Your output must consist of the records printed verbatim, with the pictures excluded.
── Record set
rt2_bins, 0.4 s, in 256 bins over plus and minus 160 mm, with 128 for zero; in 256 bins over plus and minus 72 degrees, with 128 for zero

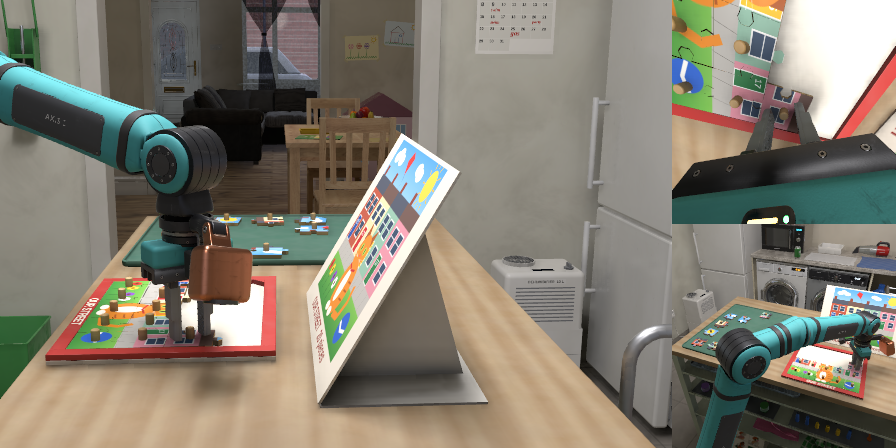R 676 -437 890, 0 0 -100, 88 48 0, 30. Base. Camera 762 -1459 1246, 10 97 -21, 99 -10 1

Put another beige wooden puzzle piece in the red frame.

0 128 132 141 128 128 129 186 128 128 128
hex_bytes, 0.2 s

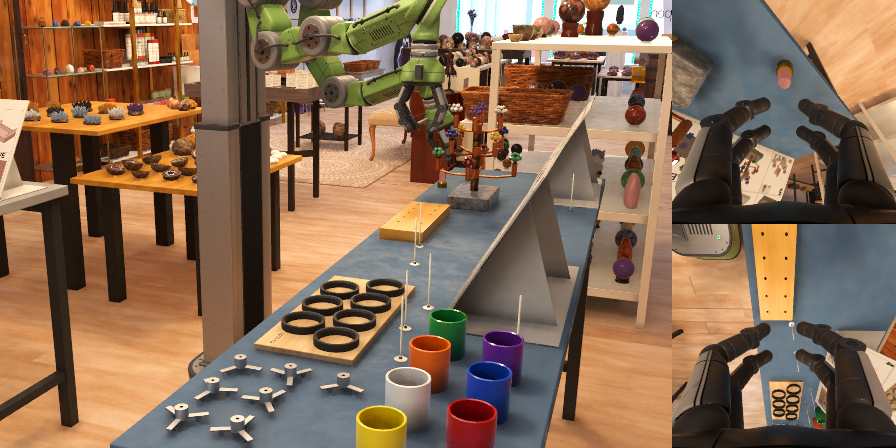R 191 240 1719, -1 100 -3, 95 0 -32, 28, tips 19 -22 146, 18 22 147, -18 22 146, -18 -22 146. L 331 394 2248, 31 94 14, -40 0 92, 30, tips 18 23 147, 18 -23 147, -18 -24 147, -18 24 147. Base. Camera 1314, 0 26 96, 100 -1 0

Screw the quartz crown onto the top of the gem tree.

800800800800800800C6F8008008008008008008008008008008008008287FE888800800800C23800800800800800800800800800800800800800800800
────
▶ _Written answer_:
rt2_bins, 0.4 s, in 256 bins over plus and minus 160 mm, with 128 for zero; in 256 bins over plus and minus 72 degrees, with 128 for zero

R 676 -437 890, 0 0 -100, 88 48 0, 30. Base. Camera 762 -1459 1246, 10 97 -21, 99 -10 1

Put another beige wooden puzzle piece in the red frame.

0 128 132 141 128 128 129 186 128 128 128
hex_bytes, 0.2 s

R 191 240 1719, -1 100 -3, 95 0 -32, 28, tips 19 -22 146, 18 22 147, -18 22 146, -18 -22 146. L 331 394 2248, 31 94 14, -40 0 92, 30, tips 18 23 147, 18 -23 147, -18 -24 147, -18 24 147. Base. Camera 1314, 0 26 96, 100 -1 0

Screw the quartz crown onto the top of the gem tree.

800800800800800800C6F8008008008008008008008008008008008008287FE888800800800C23800800800800800800800800800800800800800800800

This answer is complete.